Preface

Reactive oxygen species (ROS) are produced as by-products of mitochondria electron transport chain. At moderate concentrations (yet unknown acceptable ranges at various developmental phases), ROS functioned in normal physiology by regulating enzymes and redox-sensitive gene expression. The cell utilizes a body of machinery to balance oxidative molecules, including ROS scavengers (e.g., thiols, vitamin C and E) and detoxifying enzymes (e.g., superoxide dismutase, glutathione reductase). Excessive ROS can cause oxidation of proteins, lipids, and DNA. It is known that such unbalanced oxidative capacity may lead to oxidative stress that is implicated in the aetiology of many diseases such as aging, cancer, diabetes, and cardiovascular disease.

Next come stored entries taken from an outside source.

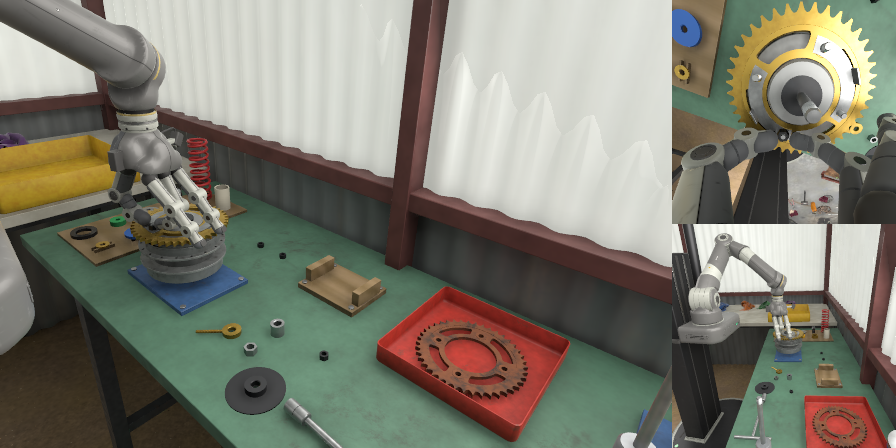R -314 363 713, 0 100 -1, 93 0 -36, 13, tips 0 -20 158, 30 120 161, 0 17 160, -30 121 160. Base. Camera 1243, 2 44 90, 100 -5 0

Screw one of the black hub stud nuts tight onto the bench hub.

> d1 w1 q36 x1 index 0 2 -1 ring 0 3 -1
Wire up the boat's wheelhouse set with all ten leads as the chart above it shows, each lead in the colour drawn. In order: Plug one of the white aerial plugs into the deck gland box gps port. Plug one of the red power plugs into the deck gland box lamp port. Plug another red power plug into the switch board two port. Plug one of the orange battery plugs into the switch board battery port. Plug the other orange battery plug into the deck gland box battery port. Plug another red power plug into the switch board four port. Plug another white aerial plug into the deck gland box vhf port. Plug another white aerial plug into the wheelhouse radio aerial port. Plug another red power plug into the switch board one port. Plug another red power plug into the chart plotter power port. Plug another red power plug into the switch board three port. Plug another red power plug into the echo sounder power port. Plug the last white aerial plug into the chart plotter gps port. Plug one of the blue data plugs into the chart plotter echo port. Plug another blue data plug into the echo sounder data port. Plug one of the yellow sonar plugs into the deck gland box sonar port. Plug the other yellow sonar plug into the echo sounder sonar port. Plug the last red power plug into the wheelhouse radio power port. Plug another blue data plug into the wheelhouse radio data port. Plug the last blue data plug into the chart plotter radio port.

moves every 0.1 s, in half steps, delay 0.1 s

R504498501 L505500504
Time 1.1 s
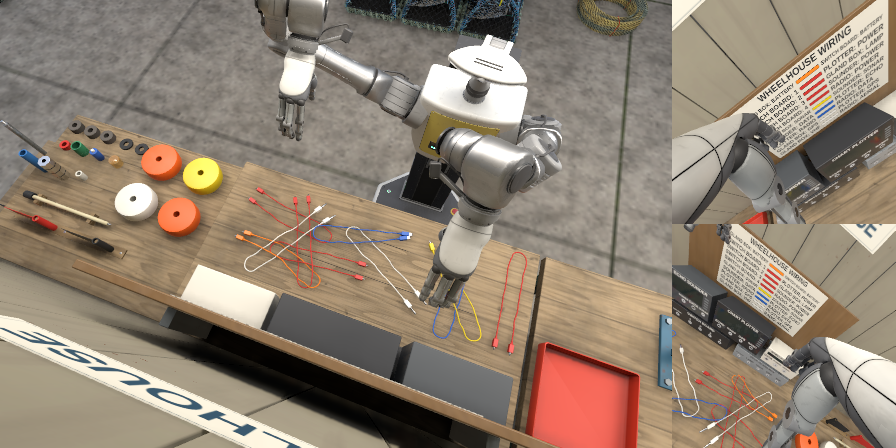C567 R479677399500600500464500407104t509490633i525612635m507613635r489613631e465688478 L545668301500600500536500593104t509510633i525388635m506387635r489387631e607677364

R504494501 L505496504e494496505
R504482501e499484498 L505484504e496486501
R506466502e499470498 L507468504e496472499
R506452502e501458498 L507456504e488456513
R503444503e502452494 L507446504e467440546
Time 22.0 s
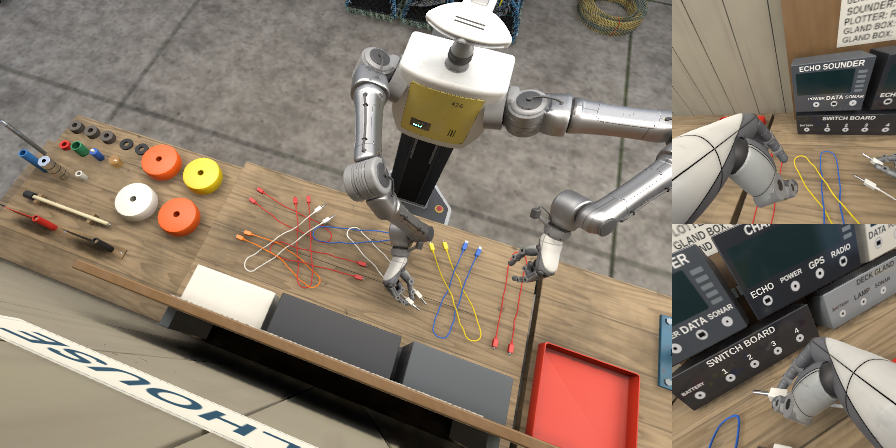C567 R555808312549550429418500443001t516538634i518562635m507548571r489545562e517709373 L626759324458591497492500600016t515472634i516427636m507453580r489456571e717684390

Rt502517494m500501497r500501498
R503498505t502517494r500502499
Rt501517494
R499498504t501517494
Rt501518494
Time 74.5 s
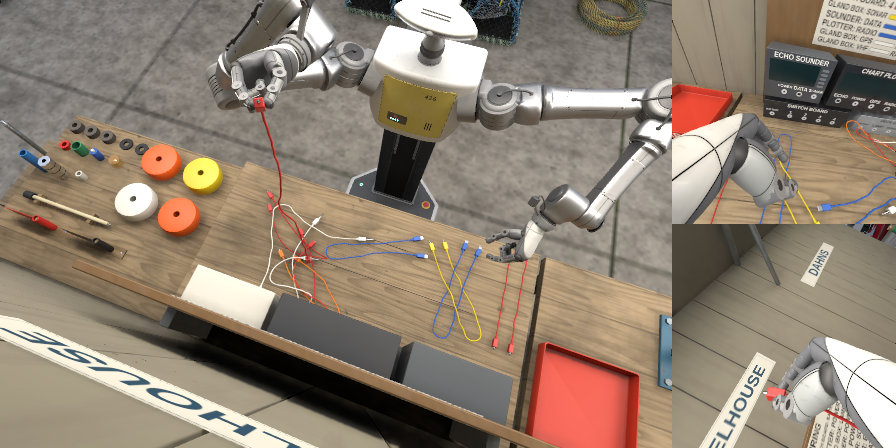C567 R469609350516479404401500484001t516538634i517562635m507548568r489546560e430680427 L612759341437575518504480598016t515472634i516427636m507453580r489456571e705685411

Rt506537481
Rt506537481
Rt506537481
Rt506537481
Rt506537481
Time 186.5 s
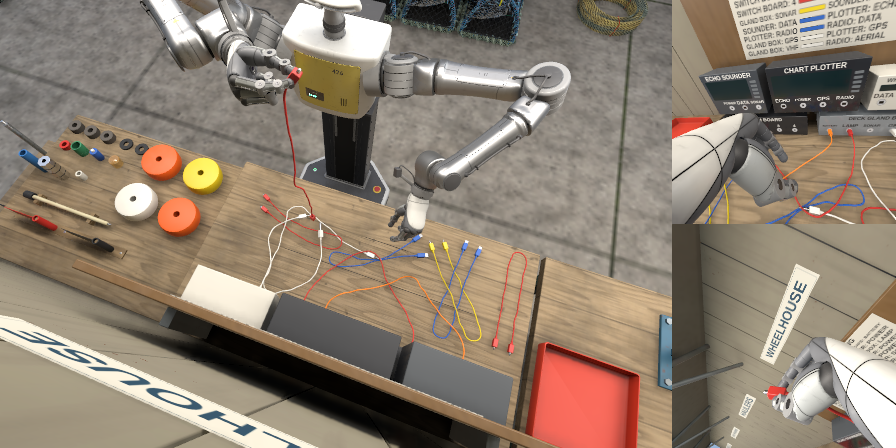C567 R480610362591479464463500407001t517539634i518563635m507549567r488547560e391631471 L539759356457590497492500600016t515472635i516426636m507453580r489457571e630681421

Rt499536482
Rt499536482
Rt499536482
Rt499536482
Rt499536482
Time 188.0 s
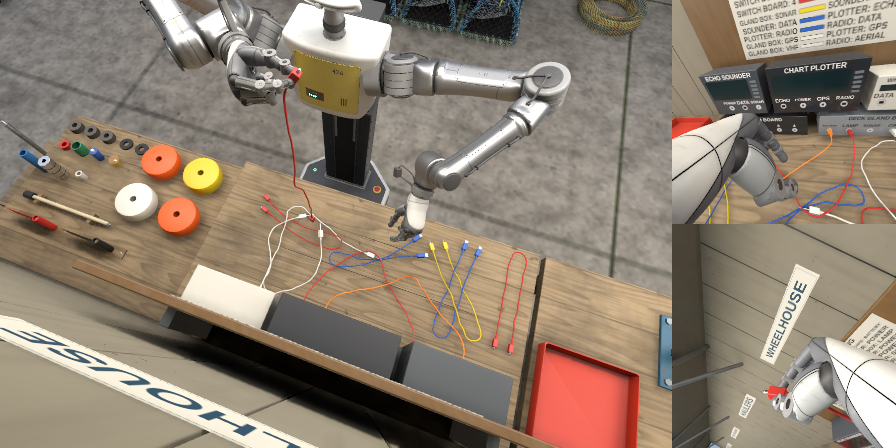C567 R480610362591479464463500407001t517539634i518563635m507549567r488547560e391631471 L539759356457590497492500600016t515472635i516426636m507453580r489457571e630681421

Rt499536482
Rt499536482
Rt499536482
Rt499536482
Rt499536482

Oxidative stress is a common feature of many commonly known or suspected risk factors of or conditions associated with adverse (poor or excessive) fetal growth and/or preterm birth, such as preeclampsia, diabetes, smoking, malnutrition or excessive nutrition, infection or inflammation. Plausibly, oxidative stress might be the key link, underlying the superficial “programming” associations between adverse fetal growth or preterm birth and later elevated risks of the metabolic syndrome, type 2 diabetes and other disorders. Adverse programming may occur without affecting fetal growth, but more frequently among low birth weight infants, merely because they more frequently experience known or unknown conditions with oxidative insults.

Oxidative stress programming may operate either directly through the modulation of gene expression or indirectly through the adverse effects of oxidized lipids or other molecules at critical developmental windows and therefore resetting/programming the susceptibility to the metabolic syndrome and other disorders. Because the placenta serves as a barrier against or quencher of oxidative insults to maintain the homeostasis of foetus’ intrauterine environments, it is not a surprising observation that preterm infants are more susceptible to programming in early postnatal life, because preterm infants have to experience equivalent intrauterine development stage during postnatal development in an oxygen-rich environment. This fact justifies the main goal of this book: to investigate the susceptibility of biological systems to oxidative insults that likely depends on its resilience and maturity stage at the time of insult. And develop that there could be different critical time windows (prenatal or even postnatal) in “programming” different diseases. Plausibly, prenatal and early postnatal periods are the most critical “windows” to oxidative stress programming insults.

The first chapter offers to the reader a self-contained theory of the role of maternal nutrition and associated oxidant stress in the development of the fetal cardiovascular system. Chapters 2-4 contain new and in our opinion, important concepts on the effects of maternal nutrition on a number of areas: offspring fertility; the importance of the peri-conceptional period on long-term development; fetal programming and hypothalamic-pituitary-adrenal axis outcome and epigenetics and epigenetic dysregulation and cell growth retardation. In chapter 5, the authors discuss more precisely the endothelial dysfunction during cardiac development and the significance of cardiovascular disease risk factors associated with increased ROS and the subsequent decrease in vascular bioavailability of nitric oxide. A detailed body of evidence is presented for the impact of oxidative-nitrosative stress during maternal pregnancy on fetal development in animal models and also the association with the onset of cardiovascular conditions in adult humans. Specifically the presence of ROS in circulating blood as the key intermediary related to vascular injury and organ dysfunction has been highlighted. In addition, the evidence that describes the unique nature of relationship between cell-signalling, transcriptional mechanisms and oxidative-nitrosative stress in the progression of coronary heart disease have also been discussed.

In chapters 6-9, the focus is on the fetal and neonatal programming based on evidence from clinical practice. In particular, the discussion revolves around the probability of oxidative stress and its contribution to the pre-pubertal environment. As mentioned earlier the aim if this monograph is two folds: first to discuss the issues around maternal and fetal metabolic dysfunction in pregnancy disease and its association with vascular oxidative and nitrosative stress. Second to introduce this textbook as an avenue for future discussion on possibilities of further developments in this area, with a view that a diversity of opinions have been covered particularly in the direction in which the current research is moving.

The first editor (BM) would like to dedicate this book to his wife Aliya, children Luqman, Leila and Claire for their support. In addition, this editor would like to acknowledge the help of Ms Shirley Ratcliffe for assistance in editing the manuscripts.

The second editor (ME) would like to dedicate this book to his mother Mrs Fehmida Sultana who always helped him, not only in overcoming many difficulties in his personal life, but she also encouraged him to broaden his fields of interest and to enrich his personal experiences. The present book is the outcome of this wonderful cooperation and friendship between the two authors which, hopefully, will continue for still many years to come.

We would like to thank Prof. Kenton Zehr for writing the foreword and Bentham Science Publishers, for their support and efforts.